El escenario no era muy distinto a Desembarco del Rey, salvo por los enormes edípicos de piedra blanca, todo parecía igual. Ratas correteando entre los callejones, niños buscando algún distraído al cual robarle una hogaza de pan o una fruta, comerciantes que vociferan precios, mujeres con canastos y pocas monedas. En definitiva gente común con problemas comunes.

Sin saber cuánto había caminado ni qué tan lejos queda de la fortaleza de los Hightower, se detuvo frente a un grupo de chicos no mucho mayores que Joffrey. Eran al menos seis muchachos, de distintas edades. El mayor contaba algo mientras los demás lo rodeaban, volteando sus cabezas de vez en cuando para asegurarse de que nadie se metiera en sus asunto. Aegon se ajustó la capa y se acercó a ellos, cuando el menor de todos ellos y al que no había notado se interpuso en su camino.

Era un niño escuálido, se le marcaban todos los huesos contra la piel y en su delgado y diminuto rostro pudo ver el hambre, pero también la seguridad de un niño que ha sido educado por la dureza de las calles. Sus ojos saltones se clavaron en el omega y el niño olfateó el aire. Movió la cabeza apenas, con el pulgar metido en la boca del que mamaba con fervor. Aegon le acarició la cabeza rapada, pensando que seguramente era la primera vez que alguien le extendía un gesto así. El niño se acurrucó contra su palma cerrando sus ojos saltones.

–¡Ey!– llamó uno de los chicos. –Pequeño ratón, ven aquí.
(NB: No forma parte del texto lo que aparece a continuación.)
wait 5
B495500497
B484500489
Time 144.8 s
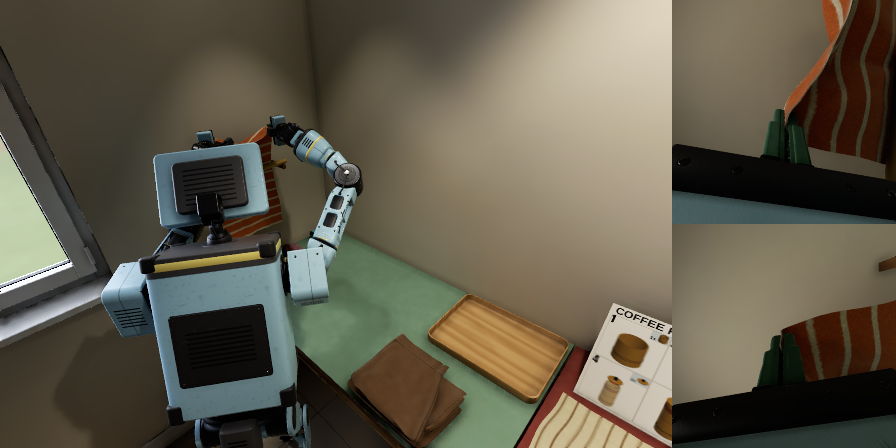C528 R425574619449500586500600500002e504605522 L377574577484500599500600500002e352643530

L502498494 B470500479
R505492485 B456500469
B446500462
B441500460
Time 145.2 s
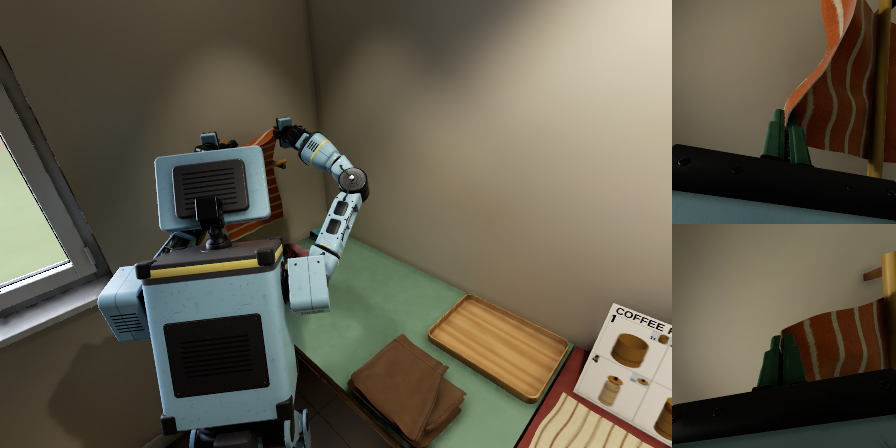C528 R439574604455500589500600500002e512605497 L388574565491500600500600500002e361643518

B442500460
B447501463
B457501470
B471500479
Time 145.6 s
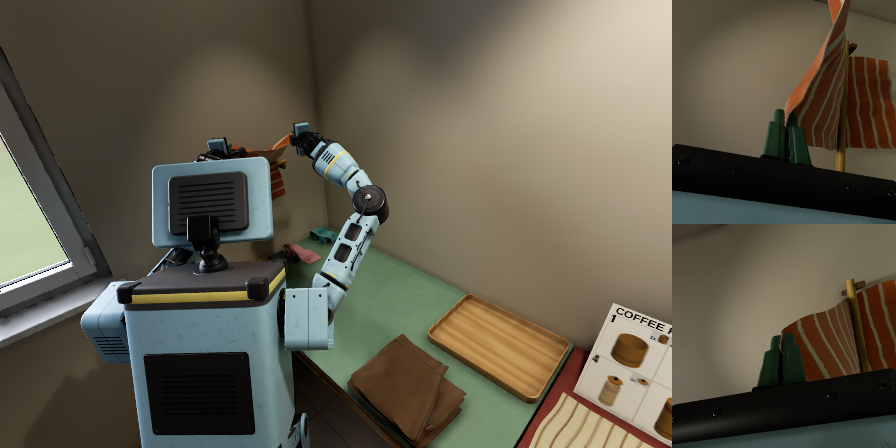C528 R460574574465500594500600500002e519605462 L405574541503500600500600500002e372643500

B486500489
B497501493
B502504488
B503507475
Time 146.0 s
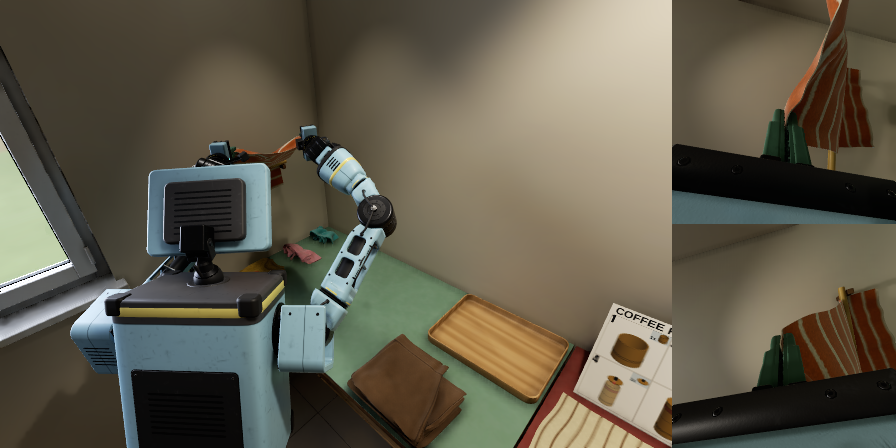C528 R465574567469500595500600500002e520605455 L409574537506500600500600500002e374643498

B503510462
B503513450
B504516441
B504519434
El niño abrió los ojos con el susto, dio media vuelta y se escabulló entre las personas. Aegon lo siguió hasta que llegó al grupo de chicos. El mayor atrajo a Ratón detrás de él y lo cubrió con su cuerpo, lejos de la vista de Aegon. El chico lo miró con el ceño fruncido, de haber tenido una espada seguro la habría desenfundado. El omega levantó las manos en son de paz, no sin antes descolgarse el costal con el poco dinero que conservaba. Los niños alrededor miraron al mayor con caras de asombro. Esperanzados de que aquella recompensa significase una comida caliente en sus estómagos.
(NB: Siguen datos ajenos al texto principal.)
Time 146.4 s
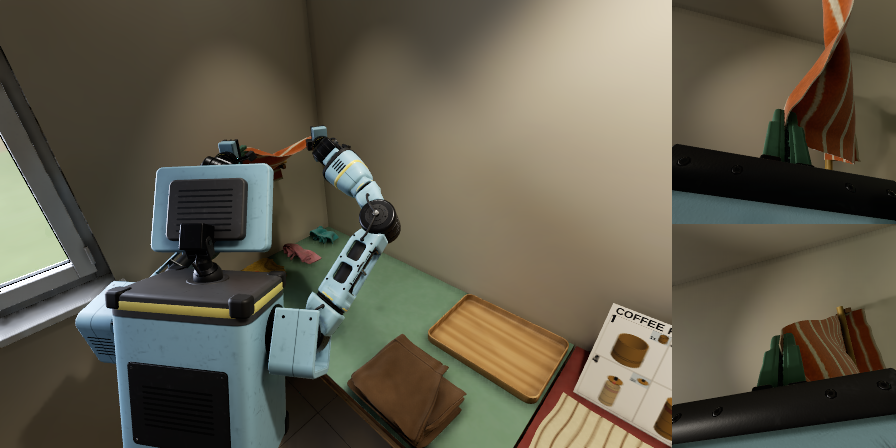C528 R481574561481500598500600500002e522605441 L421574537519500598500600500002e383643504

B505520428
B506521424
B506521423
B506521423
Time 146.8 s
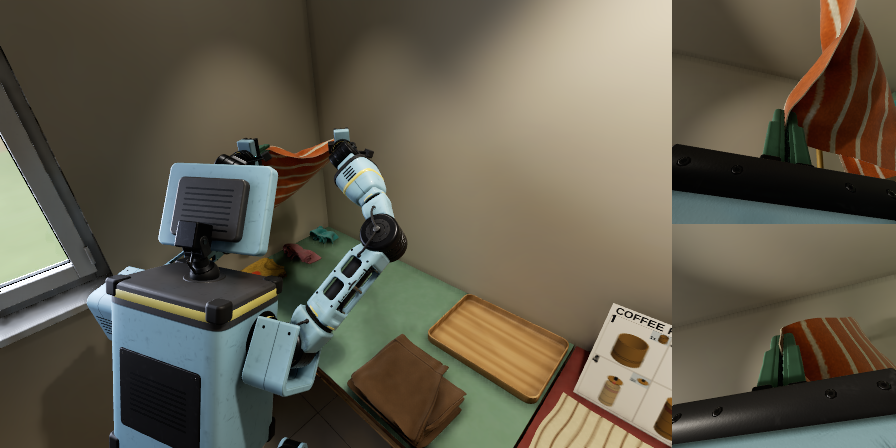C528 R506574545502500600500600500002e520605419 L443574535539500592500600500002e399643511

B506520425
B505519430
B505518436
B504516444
Aegon estudió sus rostros, todos iguales, pequeños, delgados, ojos saltones y huesos marcados. Huérfanos. Niños que al verse negados a formar parte de una familia habían hecho de las calles su hogar y de los otros, sus hermanos. El mayor era su líder y supo de inmediato que los niños no se moverían, o lo harían, si él no se los ordenaba. Debía ganarse la confianza del mayor.

–Toma– le dijo al lanzarle el costal que describió un arco sobre las cabezas de los niños. El chico lo tomó con destreza y lo abrió. –Si me ayudas, te aseguro que tu recompensa será mayor.

El chico lo pensó. Sus ojos se movieron sobre los rostros de los niños, cada uno parecía decirle lo mismo, pero no fue hasta que Ratón tiró de sus ropas, haciendo que se inclinara. El niño apenas movió los labios sin dejar de curarse el dedo. El mayor miró de soslayo a Aegon e hizo una mueca, revolcó el cabello del niño y lo volvió a esconder detrás de él. Con un movimiento de cabeza, los niños se reunieron a sus espaldas.

–¿Quién eres?– preguntó hoscamente. –Ratón dice que hueles a omega. Aquí no hay omegas con tanto dinero. ¿Qué quieres?

–Si puedo tener tu ayuda te diré quién soy– ofreció– Ratón tiene razón, soy un omega pero no soy de Antigua.

–¿Qué es lo que quieres?

–Acércate.

El niño miró hacia atrás, levantó una mano y los demás quedaron quietos. El callejón no estaba concurrido y era de los más alejados del bullicio central. Si algo pasaba con los niños nadie lo sabría. De igual forma que si algo le pasaba a Aegon nadie se daría cuenta. El chico se acerco a paso lento, viendo de un lado a otro, sobre los hombros de Aegon, olfateando el aire y su aroma. Aegon permitió el gesto, intrigado también por el parecido entre el mayor y el menor de todos ellos, no sólo la forma en la que estudiaron su aroma sino en el físico. Si bien todos los niños tenían el mismo aspecto, esos dos compartían más características que el resto. La nariz respingona, la forma de las orejas. El color tan peculiar de los ojos. Mientras el más pequeño llevaba la cabeza rapada, el mayor la cubría con un gorro harapiento. Tal vez eran hermanos.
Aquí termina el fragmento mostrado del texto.